Problem about using denoiser as preprocess
lfgogogo opened this issue · comments
Hi,thanks for the great job,denoiser can really denoise.
But when i use it as the preprocess of asr ,the result is worse,i use denoiser as bellow:
from denoiser.demucs import Demucs
import torch
import time
import torchaudio
from scipy.io.wavfile import write
ROOT = "https://dl.fbaipublicfiles.com/adiyoss/denoiser/"
DNS_48_URL = ROOT + "dns48-11decc9d8e3f0998.th"
DNS_64_URL = ROOT + "dns64-a7761ff99a7d5bb6.th"
MASTER_64_URL = ROOT + "master64-8a5dfb4bb92753dd.th"
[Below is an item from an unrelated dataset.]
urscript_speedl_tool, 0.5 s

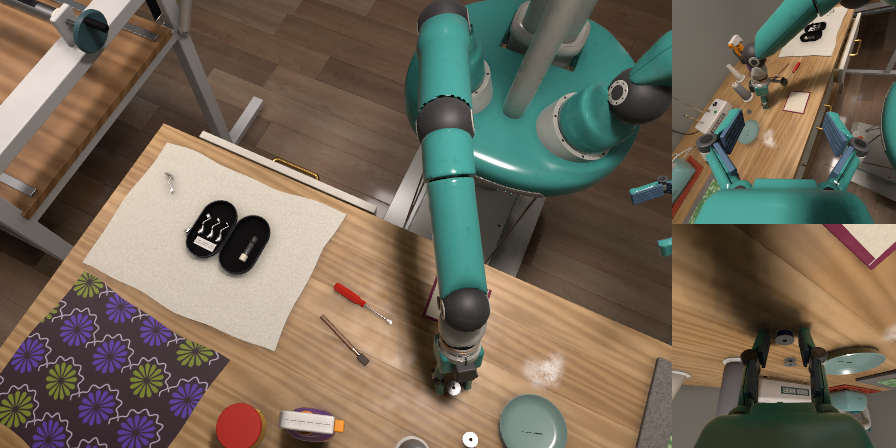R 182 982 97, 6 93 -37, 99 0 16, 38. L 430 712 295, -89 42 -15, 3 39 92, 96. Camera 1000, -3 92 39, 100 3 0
def _demucs(pretrained, url, **kwargs):
model = Demucs(**kwargs, sample_rate=16_000)
if pretrained:
state_dict = torch.hub.load_state_dict_from_url(url, map_location='cpu')
model.load_state_dict(state_dict)
return model
def dns48(pretrained=True):
return _demucs(pretrained, DNS_48_URL, hidden=48)
def dns64(pretrained=True):
return _demucs(pretrained, DNS_64_URL, hidden=64)
def master64(pretrained=True):
return _demucs(pretrained, MASTER_64_URL, hidden=64)
if __name__=='__main__':
model = master64().cuda().eval()
if model is None:
print('model is none')
x,_=torchaudio.load(r'noise.wav')
out=model(x.cuda())
#ASR
write(r'denoise.wav', 16000,out[0][0].cpu().detach().numpy())
Do i miss any important process?Or someone has a similar problem as me?Hope for answer.
can you make sure that the sample rate of your wav files are indeed sampled at 16000 Hz ? that could be one issue.
Of course,they are 16000 Hz.
if the noise level is not super high, it is possible that the artefacts from the separation are actually hurting the ASR performance. for noisy samples though i would expect it to work. also it depends if your ASR model was trained on noisy data or not.